Сам он босиком, в зеленой куртке и зеленых брюках, мягких, но, видимо, прочных. Руки по локоть обнажены и напоминают мне здоровенные, необычайно чистые волосатые лапы хирурга, который лет пять назад собирал меня из кусочков.
Мы в большом спортивном зале, освещенном лучами заходящего солнца. Посредине зала — два одиноких стула, кажущиеся совсем маленькими в этой необъятной шири.
— Садись.
Мы сели на стулья лицом к лицу.
— Руки положи на колени и расслабь их, как плети. Всегда так сиди. В любой обстановке ты должен быть предельно расслаблен. Нижние зубы не должны касаться верхних. Челюсть должна отвисать, слегка, конечно. Шею расслабь. Ноги. Ступни. Ногу на ногу никогда не клади — это нарушает кровообращение. Та-а-ак.
Он встал, обошел меня со всех сторон, придирчиво оглядывая. Потом ручищами ощупал шею, мышцы спины, кисти рук.

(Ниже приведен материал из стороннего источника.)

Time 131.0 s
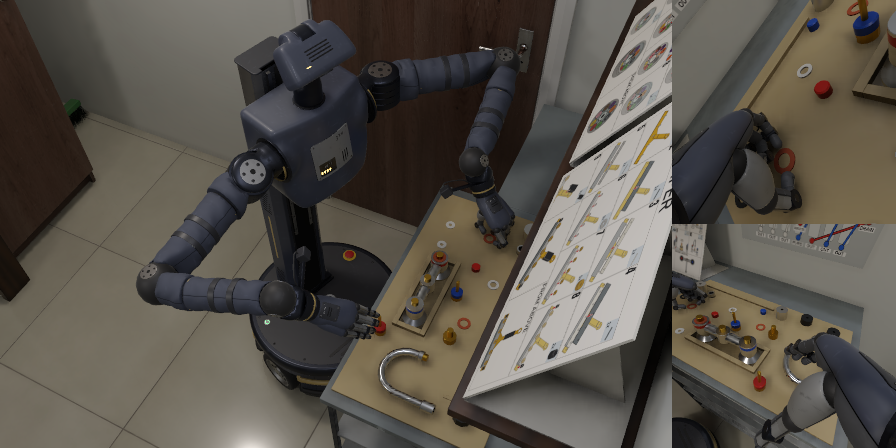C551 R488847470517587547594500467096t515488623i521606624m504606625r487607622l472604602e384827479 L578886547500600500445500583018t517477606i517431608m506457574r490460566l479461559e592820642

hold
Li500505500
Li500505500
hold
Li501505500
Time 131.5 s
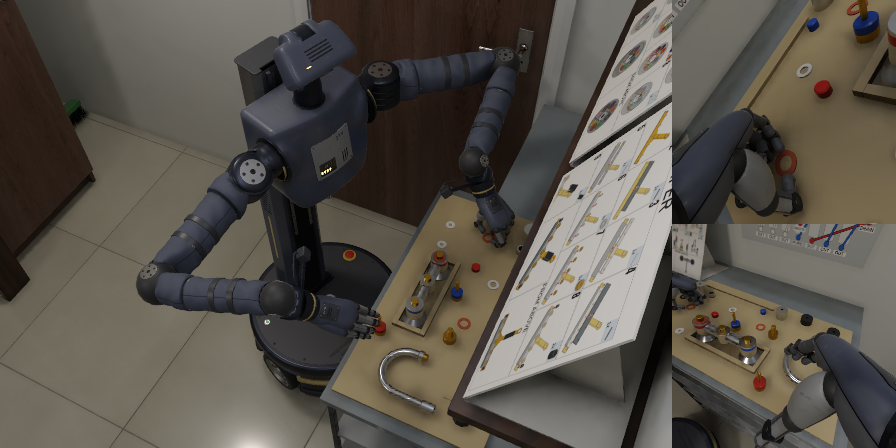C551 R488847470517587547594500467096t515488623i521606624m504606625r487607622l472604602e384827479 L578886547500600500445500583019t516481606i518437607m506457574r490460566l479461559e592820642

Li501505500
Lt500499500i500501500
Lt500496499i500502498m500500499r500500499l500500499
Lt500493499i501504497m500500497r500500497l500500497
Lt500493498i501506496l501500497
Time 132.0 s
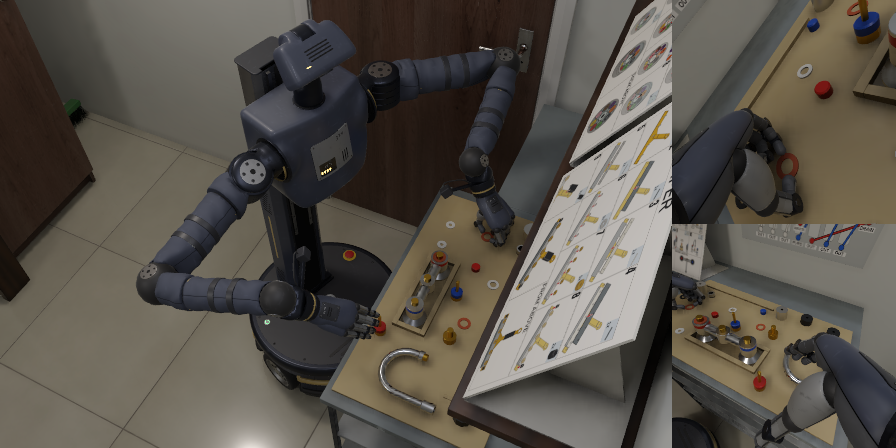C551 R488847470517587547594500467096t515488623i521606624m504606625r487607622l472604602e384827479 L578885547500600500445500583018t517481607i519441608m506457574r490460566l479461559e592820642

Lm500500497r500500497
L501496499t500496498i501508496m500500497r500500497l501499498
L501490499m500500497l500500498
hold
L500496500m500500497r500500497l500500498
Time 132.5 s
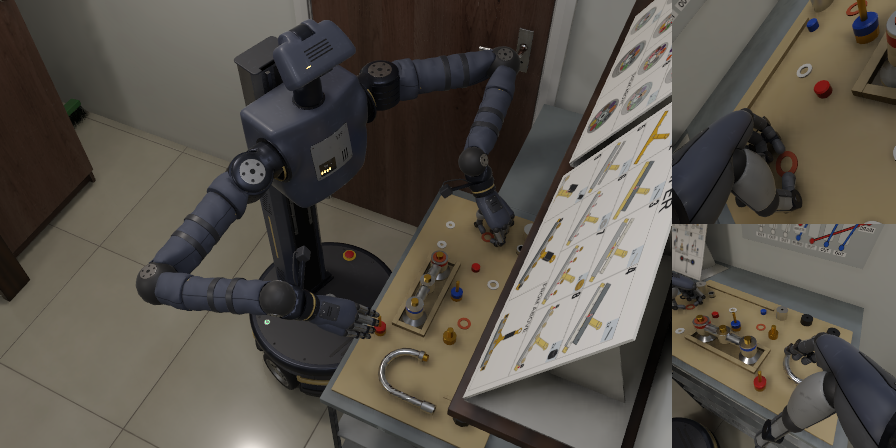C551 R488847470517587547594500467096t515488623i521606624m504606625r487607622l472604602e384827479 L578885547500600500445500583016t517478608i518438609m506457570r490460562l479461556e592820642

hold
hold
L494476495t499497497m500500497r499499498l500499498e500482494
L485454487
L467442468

— Никогда не барабань пальцами по столу. Так делают только неврастеники. Советская военная разведка таких в своих рядах не держит. Что ж, ты достаточно расслаблен, приступим к занятиям.
Он садится на стул, руками держится за сиденье, потом качается на двух задних ножках стула и вдруг, качнувшись резко назад, опрокидывается на спину. Улыбается, вскакивает. Поднимает стул и садится на него, скрестив руки на коленях.
— Запомни, если ты падаешь назад, сидя на стуле, с тобой ничего не может случиться, если, конечно, сзади нет стенки или ямы. Падать назад, сидя на стуле, так же просто и безопасно, как опуститься на колени или встать на четвереньки. Но природа наша человеческая противится падению назад. Нас сдерживает только наша психика… Возьмись руками за сиденье… Я тебя подстраховывать не буду, удариться ты все равно не можешь… Покачайся на задних ножках стула… Стой, стой, боишься?
— Боюсь.
— Это ничего. Это нормально. Было бы странно, если бы не боялся. Все боятся. Возьмись руками за сиденье. Начинай без моих команд. Покачались…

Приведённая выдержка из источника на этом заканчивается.